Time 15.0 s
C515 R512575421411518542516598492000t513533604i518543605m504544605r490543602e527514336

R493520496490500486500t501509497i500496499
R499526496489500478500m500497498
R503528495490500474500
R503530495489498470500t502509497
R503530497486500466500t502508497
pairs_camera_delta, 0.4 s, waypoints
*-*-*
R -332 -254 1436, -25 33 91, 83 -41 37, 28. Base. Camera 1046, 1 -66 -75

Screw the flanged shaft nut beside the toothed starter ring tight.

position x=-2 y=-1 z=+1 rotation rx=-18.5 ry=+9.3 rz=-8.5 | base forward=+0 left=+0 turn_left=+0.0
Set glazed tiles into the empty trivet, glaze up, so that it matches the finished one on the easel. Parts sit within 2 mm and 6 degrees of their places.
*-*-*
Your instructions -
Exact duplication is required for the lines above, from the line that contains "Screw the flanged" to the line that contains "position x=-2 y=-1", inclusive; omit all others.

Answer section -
Screw the flanged shaft nut beside the toothed starter ring tight.

position x=-2 y=-1 z=+1 rotation rx=-18.5 ry=+9.3 rz=-8.5 | base forward=+0 left=+0 turn_left=+0.0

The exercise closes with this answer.